薊の森

備忘録

母に捨てられた話

子どもの頃、私は母に捨てられたことがある。憶えているだけでも二回、一回目は小学生の頃、二回目は中学生の頃だ。

それでなくても小学生の頃、土曜の昼に学校から帰ると父母は外出していることが多く、家の鍵を持たせてもらっていなかった私は玄関先で座りこんで泣きながら親の帰宅を待つほかなかった。近所のひとが見かねて家に上げてくれたこともある。

一回目に母に捨てられたのは、お正月に母の友人とその子どもに会うために母と私、妹で名古屋のデパートに行った時のことだ。

私は家族とはぐれてよく迷子になる子どもだったのだが、その日も母たちとはぐれ、勝手のわからないデパートで途方に暮れていた。呼びだしアナウンスをしてもらっても一向に母は迎えには来てくれない。

辛うじて記憶していた自宅の番号に電話してみると、母と妹はすでに帰宅していて自分で帰って来いと言う。泣きながら電車やバスを乗り継いで漸く帰宅した時、私は母に捨てられたのだと気付いた。

それ以降も無理やり通わされた遠方の学習塾の夏期講習の帰り、高校受験の帰りなど、迎えに行くからと約束した母はしばしば迎えには来なかった。炎天下や寒風の中を数時間歩いて帰りながら、私が母への恨みを募らせていったのは無理もないことだと思う。

二回目に母に捨てられたのは、中学の春休みのことだった。私と喧嘩を繰り返した挙句、母は何も告げず妹を連れて東京に単身赴任中の父の元へ一週間ほど行ってしまったのだ。家出だ。

母がいない間、どうやって生きていたのかは記憶がない。
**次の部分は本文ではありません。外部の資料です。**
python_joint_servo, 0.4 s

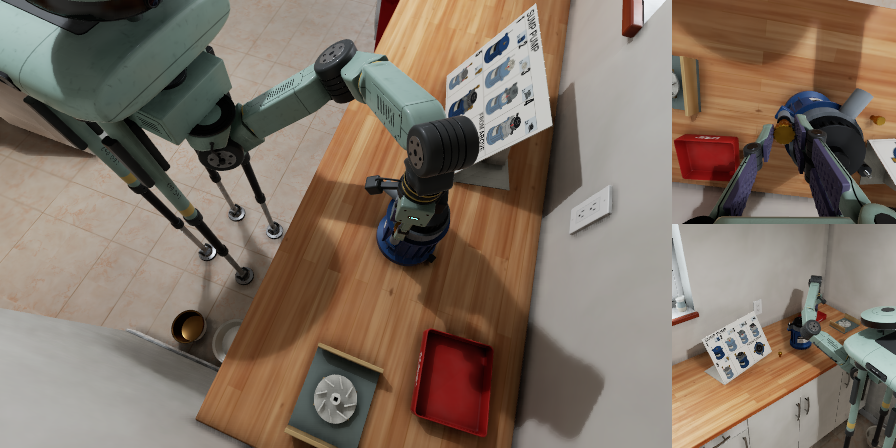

買い置きの食料でなんとか食いつないでいたのかもしれない。

母はいまの言葉で言う『毒親』で、ネグレクトと過干渉が凄まじく、父もまたしつけと称して頻繁に体罰を振るうタイプだった。食事を与えられなかったことも多く、給食にがっつく私をクラスメイトは嘲笑したが、彼らはきっと恵まれた家庭で育っていたのだろう。

幼かった私には家にも学校にも居場所がなく、漠然と「死にたい」「消えたい」と思っていた。いまでも希死念慮は消えることはない。